Het gevolg was dat honden het slachtoffer werden van vreselijke aanvallen, die bekendheid kregen als "hondsdolheid". De volgende omschrijving komt uit een FDA rapport uit 1948:
"Het dier gedraagt zich alsof het in paniek is. Het werpt zichzelf tegen de zijwanden van de kooi met een beklagenswaardig gehuil, onderwijl klauwend in het luchtledige.
Als het vrij is, rent het wild rond en loopt het tegen alles aan dat zijn weg kruist."
In acute gevallen ontwikkelde de aandoening zich tot stuiptrekkingen en de dood. De boosdoener was een chemisch bleekmiddel, dat gebruikt werd voor de productie van geraffineerd meel.
De honden zouden niet door deze aanvallen getroffen zijn als er geen geraffineerd meel in hun voer zou zitten.
Er zou geen geraffineerd meel in hun voer zitten als er geen geraffineerd meel gebruikt was voor het menseneten.
Ondanks onzuiverheden zoals hierboven, bleven de onderzoeken naar diervoeders en levensmiddelen voor mensen parallel lopen.
In 1954 leenden een paar idealisten van Ralston Purina een extruder van de productiegroep van Purina, waar ontbijtgranen verwerkt werden.
Het apparaat werd gebruikt voor de productie van nieuwe samenstellingen zoals Chex.
De onderzoekers verwijderden het rijstmeel, het zout en de suiker uit de machine en stopten er geëmulgeerde lever, karnemelk, sojameel en andere ingrediënten in.
Alles werd door elkaar gemengd en gedroogd op een geasfalteerd terrein. Een van de onderzoekers schreef later, dat het naar popcorn smaakte – de honden waren er dol op.
Toen de marketing begon, besloot de leiding van Purina om dit nieuwe pet food met de codenaam X-24 niet te verkopen bij de landelijke verkooppunten van diervoeders, maar het uit te stallen in de supermarkten.
Daar kon het verkocht worden naast de levensmiddelen voor mensen. Binnen vier jaar werd Purina Dog Chow het best verkochte diervoeder ter wereld.
Het overgrote deel van de 75 miljoen honden en 88 miljoen katten in Noord Amerika leeft nog steeds op de tafelresten van de levensmiddelenindustrie: gemalen kippenbotten, varkensbloed en bijproducten van distilleerderijen.
Een bedrijf dat met een industrieel restproduct in zijn maag zit – maïsvezels bijvoorbeeld, die overblijven na de productie van ethanol – kan een telefoontje plegen met George Fahey.
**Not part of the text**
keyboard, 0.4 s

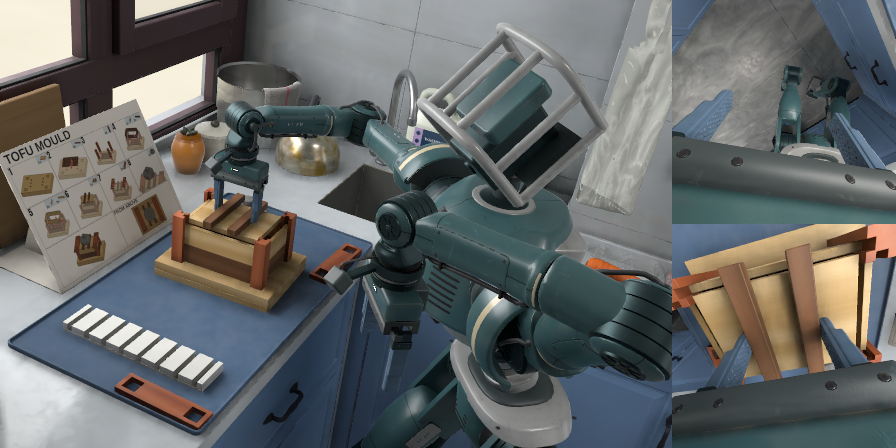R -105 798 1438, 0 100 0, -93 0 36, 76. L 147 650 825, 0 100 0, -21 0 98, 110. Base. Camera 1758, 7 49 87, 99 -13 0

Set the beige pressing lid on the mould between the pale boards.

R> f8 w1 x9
Hij heeft veel onderzoek gedaan naar maïsvezels en onderzoekt hoe ze gebruikt kunnen worden als vezelbron in hondenvoeders.
Meestal loopt de voeding voor huisdieren in de voetsporen van de levensmiddelenindustrie, maar soms is de volgorde omgekeerd.
Fahey: "We gaan nog meemaken dat maïsvezels gebruikt worden in levensmiddelen zoals ontbijtgranen en snacks. Er is geen enkele reden om het niet te doen."
Het is al eerder gebeurd. In de jaren 1980 bijvoorbeeld, gaf Fahey experimentele maaltijden aan de honden in zijn lab met tarwestro, dat behandeld was met waterstofperoxide.
Een grote brood en banketfabrikant pakte het idee op en experimenteerde ermee. Hij mengde de met waterstof behandelde vezels door enkele van zijn broodsoorten.